Picture 3. A LED in the rear illuminates the transparencies at night controlled by the PIR/Radar sensor as required.

Step 3: Picture Frame Option

Picture Frame Option

Picture 1 I have used a plain black 6"x6" (150x150mm) picture frame with a white card mount reducing the frame size down to 4"x4". Enough to see the display with a bit of space all around. The Perspex glass was replaced with real 2mm glass as the Perspex was attracting too much dust.

Picture 2 On the rear of the frame I have added a box from thin plywood 170mm x 170mm x 40mm deep.I have used Mitre Glue (picture 3) to fix the box together then cut and glued corner braces from wood off cuts.

The box lid is fixed by small wood screws to these corner braces. The box is fixed to the frame with 2 angle brackets I cut from some angled aluminium.

The touch sensors can be seen at the rear of the frame with Perspex covers.

Wooden feet are cut from blocks of wood and hold the frame at an angle on the desk or table. Rubber feet are glued to the wooden block feet to stop the clock slipping on the desk or table top.

As this clock is for a first wedding anniversary a label is attached to the back behind a Perspex sheet. Not shown in this photo are the 12v power lead and short USB cable coming out of the rear of the box.

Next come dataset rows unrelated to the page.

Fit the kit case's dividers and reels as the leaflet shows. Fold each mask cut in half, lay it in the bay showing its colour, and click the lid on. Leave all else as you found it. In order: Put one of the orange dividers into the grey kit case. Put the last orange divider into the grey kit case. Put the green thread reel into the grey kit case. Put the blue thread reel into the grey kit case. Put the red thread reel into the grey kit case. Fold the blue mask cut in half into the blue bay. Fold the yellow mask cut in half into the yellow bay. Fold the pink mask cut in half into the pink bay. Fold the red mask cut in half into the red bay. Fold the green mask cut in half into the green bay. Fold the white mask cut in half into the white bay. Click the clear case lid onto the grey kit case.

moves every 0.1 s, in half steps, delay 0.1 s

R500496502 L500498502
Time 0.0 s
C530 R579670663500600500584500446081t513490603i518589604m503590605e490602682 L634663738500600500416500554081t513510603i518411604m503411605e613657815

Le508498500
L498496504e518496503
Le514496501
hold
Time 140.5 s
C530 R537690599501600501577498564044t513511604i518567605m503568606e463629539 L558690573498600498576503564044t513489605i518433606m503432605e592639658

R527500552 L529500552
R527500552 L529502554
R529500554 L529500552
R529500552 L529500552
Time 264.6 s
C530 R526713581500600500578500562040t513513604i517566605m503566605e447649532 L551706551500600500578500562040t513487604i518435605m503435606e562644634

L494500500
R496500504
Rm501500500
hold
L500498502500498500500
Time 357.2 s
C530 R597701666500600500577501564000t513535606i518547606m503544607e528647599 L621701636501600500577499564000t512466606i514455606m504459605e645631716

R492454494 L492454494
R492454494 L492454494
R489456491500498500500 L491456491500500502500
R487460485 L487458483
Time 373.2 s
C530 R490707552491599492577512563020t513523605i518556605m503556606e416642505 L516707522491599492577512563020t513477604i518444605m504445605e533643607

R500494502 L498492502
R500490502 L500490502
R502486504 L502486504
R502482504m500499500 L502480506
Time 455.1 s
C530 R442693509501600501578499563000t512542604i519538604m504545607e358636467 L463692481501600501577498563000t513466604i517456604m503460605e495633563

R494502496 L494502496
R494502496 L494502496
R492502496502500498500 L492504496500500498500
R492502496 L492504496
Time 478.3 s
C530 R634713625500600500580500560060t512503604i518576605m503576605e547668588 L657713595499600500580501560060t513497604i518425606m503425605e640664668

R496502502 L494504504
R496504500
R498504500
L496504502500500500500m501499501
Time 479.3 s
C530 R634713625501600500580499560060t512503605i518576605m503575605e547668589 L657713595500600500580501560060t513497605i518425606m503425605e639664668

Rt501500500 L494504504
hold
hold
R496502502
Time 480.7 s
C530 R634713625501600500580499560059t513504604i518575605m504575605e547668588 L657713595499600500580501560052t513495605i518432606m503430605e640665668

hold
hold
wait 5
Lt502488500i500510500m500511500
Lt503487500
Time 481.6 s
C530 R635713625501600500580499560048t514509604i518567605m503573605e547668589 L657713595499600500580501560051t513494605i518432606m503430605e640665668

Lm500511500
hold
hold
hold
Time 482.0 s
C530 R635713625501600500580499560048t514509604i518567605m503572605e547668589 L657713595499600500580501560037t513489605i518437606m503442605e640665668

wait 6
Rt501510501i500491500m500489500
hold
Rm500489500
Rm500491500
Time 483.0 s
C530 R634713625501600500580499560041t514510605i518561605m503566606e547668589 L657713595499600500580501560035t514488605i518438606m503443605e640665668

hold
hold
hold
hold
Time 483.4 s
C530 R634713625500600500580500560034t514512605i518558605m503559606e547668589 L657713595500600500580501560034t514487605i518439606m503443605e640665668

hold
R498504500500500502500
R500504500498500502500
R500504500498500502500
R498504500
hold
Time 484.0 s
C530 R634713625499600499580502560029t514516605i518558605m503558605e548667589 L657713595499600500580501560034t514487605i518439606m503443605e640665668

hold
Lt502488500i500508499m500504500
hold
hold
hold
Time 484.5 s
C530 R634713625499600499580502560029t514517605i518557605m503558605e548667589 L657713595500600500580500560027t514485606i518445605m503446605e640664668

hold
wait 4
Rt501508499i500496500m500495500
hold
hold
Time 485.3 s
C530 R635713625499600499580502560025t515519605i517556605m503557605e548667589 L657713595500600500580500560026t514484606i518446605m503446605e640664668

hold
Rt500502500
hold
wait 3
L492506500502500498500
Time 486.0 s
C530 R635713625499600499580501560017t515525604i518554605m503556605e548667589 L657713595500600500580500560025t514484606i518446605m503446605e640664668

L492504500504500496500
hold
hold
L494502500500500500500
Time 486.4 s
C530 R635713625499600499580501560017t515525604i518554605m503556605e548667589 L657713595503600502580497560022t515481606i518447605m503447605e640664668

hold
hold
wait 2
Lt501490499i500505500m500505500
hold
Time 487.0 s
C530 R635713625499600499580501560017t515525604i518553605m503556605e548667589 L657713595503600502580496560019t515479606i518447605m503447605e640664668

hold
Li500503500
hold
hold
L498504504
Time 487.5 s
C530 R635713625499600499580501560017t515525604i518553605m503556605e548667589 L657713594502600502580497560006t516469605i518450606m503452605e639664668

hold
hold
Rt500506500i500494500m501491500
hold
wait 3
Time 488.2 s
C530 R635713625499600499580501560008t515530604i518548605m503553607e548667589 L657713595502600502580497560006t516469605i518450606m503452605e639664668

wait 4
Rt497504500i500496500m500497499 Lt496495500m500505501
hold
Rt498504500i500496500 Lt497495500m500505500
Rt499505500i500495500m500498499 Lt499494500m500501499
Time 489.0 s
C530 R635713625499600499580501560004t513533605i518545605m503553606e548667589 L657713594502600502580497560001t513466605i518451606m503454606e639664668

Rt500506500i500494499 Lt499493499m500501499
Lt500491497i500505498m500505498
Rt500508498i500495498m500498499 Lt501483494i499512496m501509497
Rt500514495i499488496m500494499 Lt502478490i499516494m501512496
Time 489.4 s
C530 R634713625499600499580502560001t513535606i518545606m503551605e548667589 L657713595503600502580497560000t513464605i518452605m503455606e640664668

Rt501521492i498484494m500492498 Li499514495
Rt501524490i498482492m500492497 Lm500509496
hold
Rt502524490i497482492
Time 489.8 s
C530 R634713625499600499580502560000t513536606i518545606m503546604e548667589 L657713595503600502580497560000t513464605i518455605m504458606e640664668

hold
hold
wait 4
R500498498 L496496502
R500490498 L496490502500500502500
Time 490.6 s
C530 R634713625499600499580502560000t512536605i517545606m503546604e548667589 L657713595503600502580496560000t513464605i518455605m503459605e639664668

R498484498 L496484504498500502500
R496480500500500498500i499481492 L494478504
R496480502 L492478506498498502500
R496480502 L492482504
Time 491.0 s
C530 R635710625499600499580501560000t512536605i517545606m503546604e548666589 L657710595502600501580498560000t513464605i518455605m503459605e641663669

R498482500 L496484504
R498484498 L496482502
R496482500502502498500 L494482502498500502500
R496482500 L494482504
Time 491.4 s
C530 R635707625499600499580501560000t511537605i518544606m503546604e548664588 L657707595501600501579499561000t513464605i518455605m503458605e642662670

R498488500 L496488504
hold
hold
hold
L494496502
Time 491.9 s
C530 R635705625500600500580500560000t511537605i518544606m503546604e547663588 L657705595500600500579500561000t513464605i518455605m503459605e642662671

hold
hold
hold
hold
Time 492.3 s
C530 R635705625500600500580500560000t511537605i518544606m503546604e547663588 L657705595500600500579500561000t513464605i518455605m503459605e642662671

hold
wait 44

Picture 4. The dot matrix displays are fixed to show through the front of the card mounts. On the completed clock
the LEDs are fixed behind the letter mask and a sheet of dark neutral density Perspex sheet and will only be visible when an LED is on illuminating a letter on the mask.

Step 4: Touch Button Controls

On the Perspex case version there are 5 Touch Buttons. One is located on the back of the case and just sets the backlight On or Off.

The other four touch buttons are located around the four corners of the sides of the display. Picture 3 view from rear of case with case transparencies removed showing touch button locations. These buttons are repeated on the other side as well.

Unless in a sub menu the "top left" button steps to the previous display mode and the "top right" button steps to the next display mode.

When a touch location on the case is touched the LED indicator on the touch button lights while you are touching it to indicate it is active. Picture 2 touch buttons glowing behind the main display to show their locations. The buttons only light when touched, normally they are off.

Picture 1 Lopped animation showing touch buttons in use.

1 top left button steps from "Word Clock" mode to the previous mode "Message display" 2 top right button steps from "Message display" mode back to next mode "Word Clock" 3 in "Word Clock" mode pressing the bottom right button turns the PIR/Radar Module Off "PIR NO" is displayed for 2 seconds 4 in "Word Clock" mode pressing the bottom left button turns the PIR/Radar Module On "PIR ON" is displayed for 2 seconds

Picture 4 The picture frame version has four touch buttons located on the rear of the main frame on each corner.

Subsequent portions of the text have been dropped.